While volume in the European CMBS market has risen, property fundamentals are softening. Demand conditions are expected to remain weak, and subletting is becoming more common. The office sector is looking increasingly ominous - office rents continues to fall throughout most major European cities, and vacancy rates have reached nearly 10% in London alone - magnifying the importance of a close look at what property sector exposure a transaction might have.
"As vacancy rates approach 10% in central London - from a low of 2% in December 2000 - a number of investors have expressed concerns about the health of the U.K. office sector, which accounts for more than half of the underlying property exposures in European CMBS," explained analysts at Merrill Lynch.
Nonetheless, the CMBS sector is considered to be one of the safest asset classes because most structures provide limited exposure to the property sector. According to Morgan Stanley, the market has seen substantial volumes over the last few years, and 2002 issuance volumes reached $18 billion - a growth of 35% from the previous year. This year's numbers are expected to reach $22 billion.
For investors concerned with negative office property exposure, the key going forward will be diversification. According to the Merrill report on property market cycles, the growing supply of assets within European CMBS means a growing variety of investment opportunities. "We emphasize that rather than one homogenous asset class, CMBS is compromised of many sub-sectors, each of which has a distinct cycle and with a unique risk profile," said analysts.
CMBS transactions can be distinguished by both geography and property type. Real estate exposure can be a positive or a negative factor depending on the structure, so it's important for investors to pay particular attention to what type of portfolio, property or tenant exposures an asset pool might have. Portfolio exposure, for example, typically means the structure incorporates multi-borrower, diversified loan pools with over 100 individual loans, while property exposure refers to multi-borrower loan-pools with less than 20 loans. Single tenant exposure typically refers to sale-lease back, single-borrower, single-property loans or multi-tenant loans with long tenancies, said Merrill Lynch.

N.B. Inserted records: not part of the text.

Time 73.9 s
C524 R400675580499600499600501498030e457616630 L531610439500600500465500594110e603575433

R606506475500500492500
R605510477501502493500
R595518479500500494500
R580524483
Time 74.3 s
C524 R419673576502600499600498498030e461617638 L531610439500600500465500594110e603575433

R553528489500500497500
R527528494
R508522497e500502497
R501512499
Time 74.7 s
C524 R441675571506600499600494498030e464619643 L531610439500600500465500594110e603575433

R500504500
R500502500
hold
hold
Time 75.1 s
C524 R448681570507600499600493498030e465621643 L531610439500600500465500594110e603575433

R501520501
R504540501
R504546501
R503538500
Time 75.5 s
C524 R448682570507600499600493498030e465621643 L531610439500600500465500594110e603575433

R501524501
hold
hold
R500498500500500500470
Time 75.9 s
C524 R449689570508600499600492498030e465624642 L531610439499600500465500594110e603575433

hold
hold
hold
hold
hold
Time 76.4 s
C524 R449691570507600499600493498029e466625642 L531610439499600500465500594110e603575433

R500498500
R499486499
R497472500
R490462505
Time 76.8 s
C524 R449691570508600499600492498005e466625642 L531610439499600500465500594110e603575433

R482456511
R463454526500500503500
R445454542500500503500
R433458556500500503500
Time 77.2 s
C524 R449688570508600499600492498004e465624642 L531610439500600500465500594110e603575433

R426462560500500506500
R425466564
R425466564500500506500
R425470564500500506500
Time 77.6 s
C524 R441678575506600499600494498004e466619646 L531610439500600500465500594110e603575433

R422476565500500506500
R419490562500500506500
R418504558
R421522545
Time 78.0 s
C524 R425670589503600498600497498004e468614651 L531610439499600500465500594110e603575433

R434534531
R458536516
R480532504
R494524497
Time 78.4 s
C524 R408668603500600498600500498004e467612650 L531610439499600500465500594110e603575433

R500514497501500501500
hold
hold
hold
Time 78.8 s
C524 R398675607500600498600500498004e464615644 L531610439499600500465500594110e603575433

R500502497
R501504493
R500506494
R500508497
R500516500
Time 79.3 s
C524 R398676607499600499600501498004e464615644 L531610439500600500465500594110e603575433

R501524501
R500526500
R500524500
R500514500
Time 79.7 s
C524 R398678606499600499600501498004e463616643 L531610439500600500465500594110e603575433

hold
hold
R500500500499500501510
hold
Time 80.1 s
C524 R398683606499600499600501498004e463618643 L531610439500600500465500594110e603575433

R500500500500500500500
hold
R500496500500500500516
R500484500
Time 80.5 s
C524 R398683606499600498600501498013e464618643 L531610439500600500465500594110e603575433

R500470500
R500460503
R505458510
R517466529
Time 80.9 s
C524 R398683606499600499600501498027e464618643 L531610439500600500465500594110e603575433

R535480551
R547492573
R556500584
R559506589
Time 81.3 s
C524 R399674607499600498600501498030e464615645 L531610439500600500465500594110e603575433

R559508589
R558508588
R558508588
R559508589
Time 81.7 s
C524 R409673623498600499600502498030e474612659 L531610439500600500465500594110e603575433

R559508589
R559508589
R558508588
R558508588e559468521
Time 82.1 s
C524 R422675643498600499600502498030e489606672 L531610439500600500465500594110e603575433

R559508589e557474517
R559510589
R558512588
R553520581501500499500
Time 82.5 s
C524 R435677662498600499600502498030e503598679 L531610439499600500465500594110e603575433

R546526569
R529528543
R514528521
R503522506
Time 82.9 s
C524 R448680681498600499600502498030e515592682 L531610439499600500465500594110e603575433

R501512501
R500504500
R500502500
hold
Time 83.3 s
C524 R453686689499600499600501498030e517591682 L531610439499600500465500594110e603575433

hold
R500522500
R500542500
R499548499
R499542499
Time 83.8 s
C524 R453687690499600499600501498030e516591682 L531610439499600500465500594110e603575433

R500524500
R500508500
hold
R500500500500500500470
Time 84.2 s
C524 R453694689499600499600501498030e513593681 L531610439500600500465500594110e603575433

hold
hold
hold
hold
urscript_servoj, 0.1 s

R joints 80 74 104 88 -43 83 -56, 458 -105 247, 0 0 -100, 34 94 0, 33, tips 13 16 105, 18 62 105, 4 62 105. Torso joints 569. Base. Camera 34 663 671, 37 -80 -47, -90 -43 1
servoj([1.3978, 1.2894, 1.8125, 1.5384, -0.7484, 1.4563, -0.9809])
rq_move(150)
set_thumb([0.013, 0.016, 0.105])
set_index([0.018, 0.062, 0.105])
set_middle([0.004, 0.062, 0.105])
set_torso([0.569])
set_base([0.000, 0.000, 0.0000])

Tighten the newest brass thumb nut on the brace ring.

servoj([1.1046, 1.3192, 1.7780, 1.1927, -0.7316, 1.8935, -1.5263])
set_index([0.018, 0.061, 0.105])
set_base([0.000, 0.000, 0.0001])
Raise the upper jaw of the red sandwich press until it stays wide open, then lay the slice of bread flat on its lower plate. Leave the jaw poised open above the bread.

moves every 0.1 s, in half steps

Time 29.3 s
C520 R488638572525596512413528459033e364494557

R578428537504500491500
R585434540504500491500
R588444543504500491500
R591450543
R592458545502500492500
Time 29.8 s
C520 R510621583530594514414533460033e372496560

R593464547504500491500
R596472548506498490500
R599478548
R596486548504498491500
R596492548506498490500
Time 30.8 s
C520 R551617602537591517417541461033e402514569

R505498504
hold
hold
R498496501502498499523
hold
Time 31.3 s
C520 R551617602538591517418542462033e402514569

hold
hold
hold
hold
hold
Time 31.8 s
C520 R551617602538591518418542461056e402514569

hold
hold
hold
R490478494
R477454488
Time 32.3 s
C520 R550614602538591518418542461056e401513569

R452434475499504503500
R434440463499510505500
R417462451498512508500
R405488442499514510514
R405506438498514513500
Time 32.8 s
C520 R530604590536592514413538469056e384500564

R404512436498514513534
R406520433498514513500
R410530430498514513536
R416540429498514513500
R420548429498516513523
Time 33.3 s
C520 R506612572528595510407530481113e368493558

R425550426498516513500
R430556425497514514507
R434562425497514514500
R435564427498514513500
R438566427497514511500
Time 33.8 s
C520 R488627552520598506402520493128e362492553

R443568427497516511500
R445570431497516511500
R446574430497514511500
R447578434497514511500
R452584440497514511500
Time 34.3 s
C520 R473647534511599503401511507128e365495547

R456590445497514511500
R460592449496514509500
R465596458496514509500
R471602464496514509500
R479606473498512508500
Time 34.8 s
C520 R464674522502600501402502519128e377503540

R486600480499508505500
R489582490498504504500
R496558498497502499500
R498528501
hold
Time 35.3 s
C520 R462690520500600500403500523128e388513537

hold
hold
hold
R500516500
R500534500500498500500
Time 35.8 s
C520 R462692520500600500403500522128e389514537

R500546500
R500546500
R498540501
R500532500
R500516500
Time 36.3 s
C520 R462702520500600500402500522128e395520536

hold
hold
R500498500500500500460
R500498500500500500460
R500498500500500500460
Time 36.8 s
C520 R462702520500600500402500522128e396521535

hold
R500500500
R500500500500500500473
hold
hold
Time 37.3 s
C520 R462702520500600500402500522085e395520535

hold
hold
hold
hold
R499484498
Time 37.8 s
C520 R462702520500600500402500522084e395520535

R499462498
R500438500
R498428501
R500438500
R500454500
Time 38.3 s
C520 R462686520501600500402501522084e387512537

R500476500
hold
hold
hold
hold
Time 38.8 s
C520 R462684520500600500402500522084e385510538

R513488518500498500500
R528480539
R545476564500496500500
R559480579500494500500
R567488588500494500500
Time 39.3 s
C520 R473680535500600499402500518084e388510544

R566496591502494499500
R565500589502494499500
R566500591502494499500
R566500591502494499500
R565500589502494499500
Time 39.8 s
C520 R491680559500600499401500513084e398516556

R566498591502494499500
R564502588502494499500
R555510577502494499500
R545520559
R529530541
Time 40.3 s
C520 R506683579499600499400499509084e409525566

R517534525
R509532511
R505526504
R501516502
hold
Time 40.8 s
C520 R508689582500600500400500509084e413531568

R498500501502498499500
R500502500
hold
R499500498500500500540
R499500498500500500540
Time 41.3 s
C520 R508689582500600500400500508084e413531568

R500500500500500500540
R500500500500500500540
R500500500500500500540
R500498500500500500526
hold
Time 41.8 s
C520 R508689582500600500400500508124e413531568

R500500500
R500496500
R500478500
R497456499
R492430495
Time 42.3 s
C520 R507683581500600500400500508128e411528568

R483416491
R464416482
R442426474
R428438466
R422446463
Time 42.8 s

"Investors should bear in mind that, historically, CMBS has proved to be a very resilient asset class, even compared to other ABS, and we believe that CMBS investors are generally very safe," explained analysts at Morgan Stanley. "Deals are typically structured to withstand severe recessions and are well protected either through strong LTVs and DSCRs or via limited exposure to the property sector."
At Morgan Stanley's Research Roadshow in London last month, panelists cited the Canary Wharf II transaction as an example of a deal with limited exposure to the property sector. With its long average lease life of 26 years and no dependence on rental uplifts, the transaction acts more like a CLO structure - with the added benefit of recourse to the underlying property were the tenant to default.
In the Canary Wharf I transaction, however, if tenant London Underground opted to take the break options in April 2004, the transaction could lose some value in credit. According to Morgan Stanley, replacing the London Underground tenancy might prove difficult under current rental conditions; once a tenant were to be found, the new tenancy would likely begin with a rent-free period.
"Whilst there are reserves to cover this eventuality, if there were no cash flow from the London building, the transaction would be reliant on moderate rental increases at rent review for the rest of the portfolio over the next year to avoid drawing the liquidity facility," said analysts. Further, in the event of a tenant default a similar scenario would ensue that could cause drawing on the liquidity facility.
London Underground must give a one-year notice if it plans to break the lease, which means they would have to announce a decision by April 2003.
Morgan Stanley deals with office property exposure - including the Canary Wharf transactions and the Broadgate transaction - have widened by around 20 basis points over the past months. Analysts attribute at least 5 to ten basis points to the concerns related to the London office market, and said that the widening could continue if the negative sentiment persists - even though these transactions are generally well positioned for a further downturn.
Going forward, investors could find the market less limiting as more jurisdictions enter a market that has historically been dominated by U.K. issuance. "In the five years leading up to 2000, nearly 80% of the properties in European CMBS were from the U.K.; in the last three years, 50% of supply reflects pan-European or Continental transactions," said Merrill Lynch. "This trend is expected to continue throughout 2003."